An Overview and Comparison of Spectral Bundle Methods for Primal and Dual Semidefinite Programs

TL;DR

This paper provides an overview and comparison of spectral bundle methods for primal and dual SDPs, introducing a new primal-focused method that achieves linear convergence and demonstrates superior scalability in large-scale polynomial optimization.

Contribution

The paper introduces a new spectral bundle method for primal SDPs, complementing existing dual methods, with proven linear convergence and improved scalability for large problems.

Findings

The new primal spectral bundle method achieves linear convergence for primal feasibility, dual feasibility, and duality gap.

The methods are effective for SDPs with low-rank primal or dual solutions, respectively.
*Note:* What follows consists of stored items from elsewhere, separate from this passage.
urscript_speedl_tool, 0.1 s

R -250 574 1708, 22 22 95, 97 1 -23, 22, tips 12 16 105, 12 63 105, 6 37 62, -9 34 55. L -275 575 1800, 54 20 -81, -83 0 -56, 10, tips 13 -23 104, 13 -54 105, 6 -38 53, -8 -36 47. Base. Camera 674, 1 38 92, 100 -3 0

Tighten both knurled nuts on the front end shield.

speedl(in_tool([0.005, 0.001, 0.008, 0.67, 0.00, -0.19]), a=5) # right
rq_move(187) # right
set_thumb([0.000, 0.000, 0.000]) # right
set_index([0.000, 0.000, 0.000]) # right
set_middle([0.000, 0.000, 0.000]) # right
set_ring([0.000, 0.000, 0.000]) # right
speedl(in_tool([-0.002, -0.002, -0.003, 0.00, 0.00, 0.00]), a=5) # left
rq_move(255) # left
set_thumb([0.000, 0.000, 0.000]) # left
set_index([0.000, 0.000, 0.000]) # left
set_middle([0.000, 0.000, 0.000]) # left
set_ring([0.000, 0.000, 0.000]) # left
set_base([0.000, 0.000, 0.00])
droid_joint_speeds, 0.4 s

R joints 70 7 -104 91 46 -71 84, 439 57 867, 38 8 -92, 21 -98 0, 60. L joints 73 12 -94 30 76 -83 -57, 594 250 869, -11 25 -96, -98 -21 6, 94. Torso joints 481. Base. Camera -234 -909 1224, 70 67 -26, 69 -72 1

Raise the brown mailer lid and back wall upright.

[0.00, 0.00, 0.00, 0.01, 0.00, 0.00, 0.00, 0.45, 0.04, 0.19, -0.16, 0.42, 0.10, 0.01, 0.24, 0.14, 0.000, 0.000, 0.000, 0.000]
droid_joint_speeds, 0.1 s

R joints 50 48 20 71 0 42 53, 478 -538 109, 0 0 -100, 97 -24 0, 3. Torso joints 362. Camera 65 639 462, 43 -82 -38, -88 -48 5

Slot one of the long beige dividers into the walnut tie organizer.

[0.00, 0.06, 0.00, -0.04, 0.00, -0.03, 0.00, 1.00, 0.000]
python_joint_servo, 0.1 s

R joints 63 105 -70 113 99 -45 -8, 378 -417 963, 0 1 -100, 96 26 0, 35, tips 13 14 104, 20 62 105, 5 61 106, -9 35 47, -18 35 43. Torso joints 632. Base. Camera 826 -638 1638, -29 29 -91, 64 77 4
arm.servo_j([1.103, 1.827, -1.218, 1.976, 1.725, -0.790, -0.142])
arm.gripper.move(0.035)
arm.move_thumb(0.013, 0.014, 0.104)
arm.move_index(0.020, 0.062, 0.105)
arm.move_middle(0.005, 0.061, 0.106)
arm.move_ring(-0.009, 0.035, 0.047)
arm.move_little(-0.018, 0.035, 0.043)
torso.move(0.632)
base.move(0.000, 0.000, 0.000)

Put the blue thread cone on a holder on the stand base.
Numerical experiments show state-of-the-art efficiency in large-scale polynomial optimization.

Abstract

The spectral bundle method developed by Helmberg and Rendl is well-established for solving large-scale semidefinite programs (SDPs) in the dual form, especially when the SDPs admit $\textit{low-rank primal solutions}$. Under mild regularity conditions, a recent result by Ding and Grimmer has established fast linear convergence rates when the bundle method captures $\textit{the rank of primal solutions}$. In this paper, we present an overview and comparison of spectral bundle methods for solving both $\textit{primal}$ and $\textit{dual}$ SDPs. In particular, we introduce a new family of spectral bundle methods for solving SDPs in the $\textit{primal}$ form. The algorithm developments are parallel to those by Helmberg and Rendl, mirroring the elegant duality between primal and dual SDPs. The new family of spectral bundle methods also achieves linear convergence rates for primal feasibility, dual feasibility, and duality gap when the algorithm captures $\textit{the rank of the dual solutions}$. Therefore, the original spectral bundle method by Helmberg and Rendl is well-suited for SDPs with $\textit{low-rank primal solutions}$, while on the other hand, our new spectral bundle method works well for SDPs with $\textit{low-rank dual solutions}$. These theoretical findings are supported by a range of large-scale numerical experiments. Finally, we demonstrate that our new spectral bundle method achieves state-of-the-art efficiency and scalability for solving polynomial optimization compared to a set of baseline solvers $\textsf{SDPT3}$, $\textsf{MOSEK}$, $\textsf{CDCS}$, and $\textsf{SDPNAL+}$.